De vez em quando eu e minha irmã
fazemos dessas: quebramos o silêncio e tecemos rápidas conversas por telefone um
tanto reveladoras.
Da última vez ela disse: estamos
melhores agora, P.
Eu perguntei: como irmãs ou de um
ponto de vista mais geral?
Como irmãs e separadas, como
gente. Respondeu.
Eu e L. temos quase a mesma
idade, apenas um ano e meio nos aparta. A imagem que para mim ilustra com
precisão nossa irmandade é a das duas em um ônibus no final da tarde em Belém,
sentadas lado a lado, chorando curtinho, doído e pra dentro: nosso pai estava
internado em uma clínica psiquiátrica e nós voltávamos de uma dilacerante
visita. Éramos adolescentes, eu tinha 16 anos e ela quase 18. O balanço do
ônibus dava a impressão de que viajávamos em uma montanha-russa. Seguramos as
duas no suporte do assento da frente como que numa tentativa de agarrar firme a
própria vida, implorando silenciosas para que aqueles rasgos, sendas e
rachaduras nos devorassem com algum mínimo cuidado e delicadeza, porque já
estávamos exauridas de tanto apanhar, nossos corpos passavam por um insustentável
esgotamento físico e mental.
Com algumas amigas vi se formar
esse vínculo de nó invisível que faz com que possamos nos acolher mesmo quando
faltam palavras. Da última vez que fui ver o rio passei por essa sensação.

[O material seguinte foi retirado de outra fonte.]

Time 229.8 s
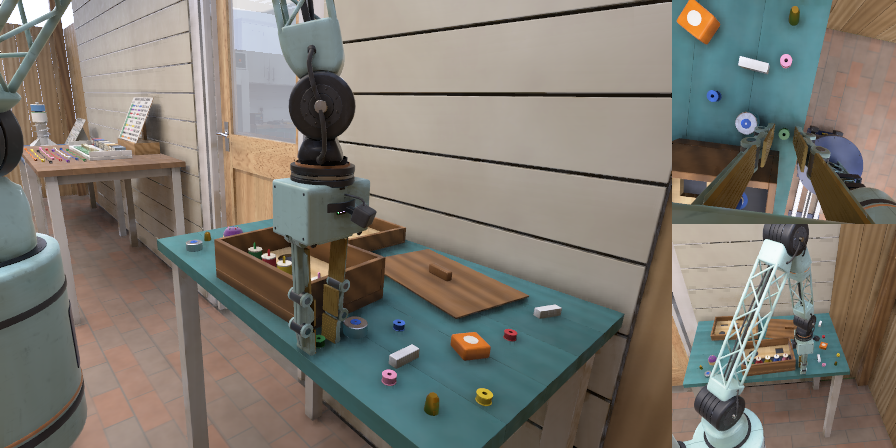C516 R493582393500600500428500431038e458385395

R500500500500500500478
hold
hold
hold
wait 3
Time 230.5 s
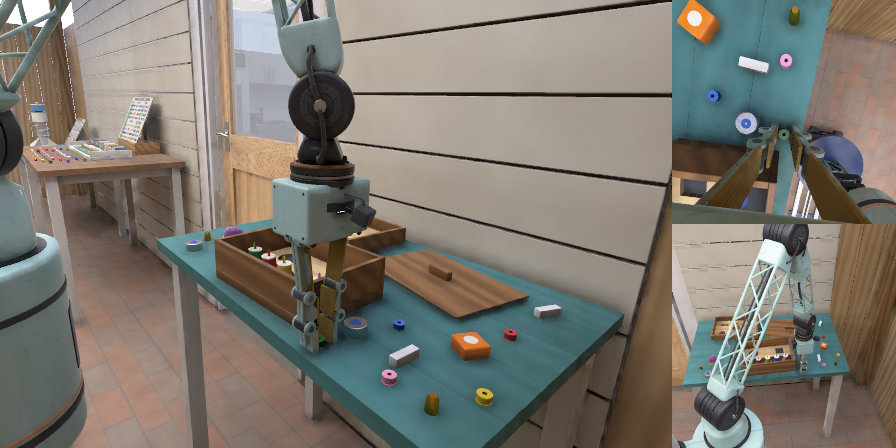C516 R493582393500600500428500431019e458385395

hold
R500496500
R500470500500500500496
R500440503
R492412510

Éramos seis mulheres e uma cria atravessando para o lado de lá da ilha, rindo
mesmo por entre tristezas, num barquinho popopô.

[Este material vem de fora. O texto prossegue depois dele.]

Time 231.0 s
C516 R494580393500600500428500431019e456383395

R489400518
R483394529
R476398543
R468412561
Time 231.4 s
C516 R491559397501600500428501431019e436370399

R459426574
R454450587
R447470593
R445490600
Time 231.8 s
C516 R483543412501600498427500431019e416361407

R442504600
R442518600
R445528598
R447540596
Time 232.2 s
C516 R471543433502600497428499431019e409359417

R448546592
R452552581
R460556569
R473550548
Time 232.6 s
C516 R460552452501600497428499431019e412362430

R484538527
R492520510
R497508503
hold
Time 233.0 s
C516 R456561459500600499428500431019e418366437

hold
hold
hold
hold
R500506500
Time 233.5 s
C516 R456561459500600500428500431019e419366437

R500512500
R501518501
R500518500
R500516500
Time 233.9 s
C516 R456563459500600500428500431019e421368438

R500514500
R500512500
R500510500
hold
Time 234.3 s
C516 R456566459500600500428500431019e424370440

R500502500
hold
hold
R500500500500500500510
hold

Disse uma vez a Clarissa Pinkola
Estés: a risada é uma das mais profundas expressões da sexualidade feminina. É
irreversível quando mostramos os dentes mesmo se a dor por dentro insistentemente
arranha e apedreja.
Decidimos ficar em um restaurante
à beira d’água, pedimos um tambaqui na brasa, sucos de cupuaçu. Eu, Fernanda e Flávia
tomamos uma cerveja. Clarisse deita na rede pendurada em um par de açaizeiros e
tira um cochilo, ficamos de olho no filhote dela – o pequeno por entre o verde
das árvores e do mato alterna sumiço e surgimento bravamente. Dimítria foi dar
um mergulho mas logo volta para o almoço. Nos fartamos de peixe. Cuidado com as
espinhas, diz a Maria. Segundos depois Flávia confessa que está há dez minutos
engasgada sem, no entanto, entrar em desespero. Falamos em coro: come um pouco
de farinha!
Mas Flávia viu na internet que
não faz bem comer farinha para tirar espinha da garganta.

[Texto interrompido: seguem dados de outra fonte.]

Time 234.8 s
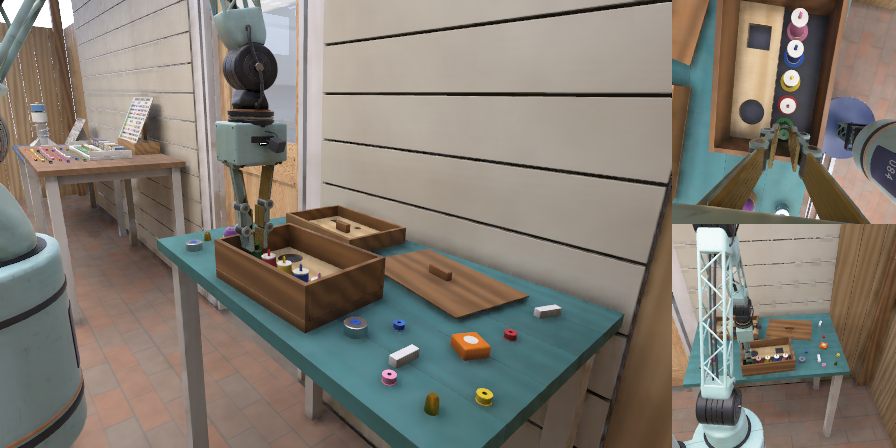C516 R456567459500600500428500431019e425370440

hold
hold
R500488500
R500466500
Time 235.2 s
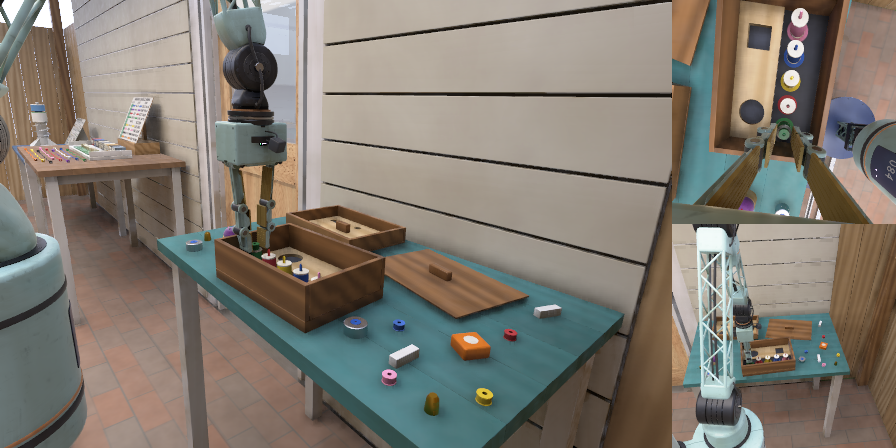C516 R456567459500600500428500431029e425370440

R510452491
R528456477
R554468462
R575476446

Clarisse questiona: tu preferes
confiar no Google ou confiar na gente?
Flávia escolhe a gente.
Levantamos e seguimos para nos
banhar naquelas águas lodosas, barrentas e de mistério infinito. Um caranguejo
belisca o pé da Clarisse, quase me afogo de tanto gargalhar. Eu, Maria e
Fernanda sentimos um temor místico ao mergulharmos. Dimítria, sereia, lembra de
pegar o troco da conta depois de já estarmos embarcadas para voltar. Tiramos uma
foto um pouco antes do cair da noite – todas fazendo pose, meio cafonas, meio
belíssimas. Felizes. Felizes apesar de todos os problemas suportados com graça
e coragem. Uma ao lado da outra, ni una menos, agarrando firme a vida, como
fôssemos eu e L. naquele ônibus, rasgando o ventre do rio em viagem de
montanha-russa, chorando pelos pais, pelos amores, pelas ausências, pelas
dúvidas, pelas alegrias. Cada qual com sua espinha enterrada na garganta. Irmãs
e gente. Estamos melhores agora. Não esqueçamos disso.